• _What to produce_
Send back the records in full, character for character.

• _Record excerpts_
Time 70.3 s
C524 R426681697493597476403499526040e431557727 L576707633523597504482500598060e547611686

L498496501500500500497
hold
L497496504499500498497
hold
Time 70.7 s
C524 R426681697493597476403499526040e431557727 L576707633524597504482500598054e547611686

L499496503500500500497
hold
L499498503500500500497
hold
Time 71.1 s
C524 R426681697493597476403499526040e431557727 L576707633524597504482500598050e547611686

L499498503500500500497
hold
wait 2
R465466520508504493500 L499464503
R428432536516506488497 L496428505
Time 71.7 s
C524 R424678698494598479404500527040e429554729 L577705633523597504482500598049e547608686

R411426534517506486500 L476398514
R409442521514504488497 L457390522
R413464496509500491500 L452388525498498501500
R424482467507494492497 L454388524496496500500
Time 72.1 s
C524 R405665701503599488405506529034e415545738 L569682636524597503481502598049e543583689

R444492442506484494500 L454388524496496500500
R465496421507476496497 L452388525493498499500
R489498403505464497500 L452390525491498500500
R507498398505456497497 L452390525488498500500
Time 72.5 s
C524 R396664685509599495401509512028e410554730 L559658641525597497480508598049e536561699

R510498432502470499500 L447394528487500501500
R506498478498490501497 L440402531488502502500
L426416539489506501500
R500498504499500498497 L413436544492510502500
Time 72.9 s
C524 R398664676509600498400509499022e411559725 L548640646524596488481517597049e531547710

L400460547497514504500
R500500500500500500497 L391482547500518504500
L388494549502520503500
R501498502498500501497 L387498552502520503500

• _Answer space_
Time 70.3 s
C524 R426681697493597476403499526040e431557727 L576707633523597504482500598060e547611686

L498496501500500500497
hold
L497496504499500498497
hold
Time 70.7 s
C524 R426681697493597476403499526040e431557727 L576707633524597504482500598054e547611686

L499496503500500500497
hold
L499498503500500500497
hold
Time 71.1 s
C524 R426681697493597476403499526040e431557727 L576707633524597504482500598050e547611686

L499498503500500500497
hold
wait 2
R465466520508504493500 L499464503
R428432536516506488497 L496428505
Time 71.7 s
C524 R424678698494598479404500527040e429554729 L577705633523597504482500598049e547608686

R411426534517506486500 L476398514
R409442521514504488497 L457390522
R413464496509500491500 L452388525498498501500
R424482467507494492497 L454388524496496500500
Time 72.1 s
C524 R405665701503599488405506529034e415545738 L569682636524597503481502598049e543583689

R444492442506484494500 L454388524496496500500
R465496421507476496497 L452388525493498499500
R489498403505464497500 L452390525491498500500
R507498398505456497497 L452390525488498500500
Time 72.5 s
C524 R396664685509599495401509512028e410554730 L559658641525597497480508598049e536561699

R510498432502470499500 L447394528487500501500
R506498478498490501497 L440402531488502502500
L426416539489506501500
R500498504499500498497 L413436544492510502500
Time 72.9 s
C524 R398664676509600498400509499022e411559725 L548640646524596488481517597049e531547710

L400460547497514504500
R500500500500500500497 L391482547500518504500
L388494549502520503500
R501498502498500501497 L387498552502520503500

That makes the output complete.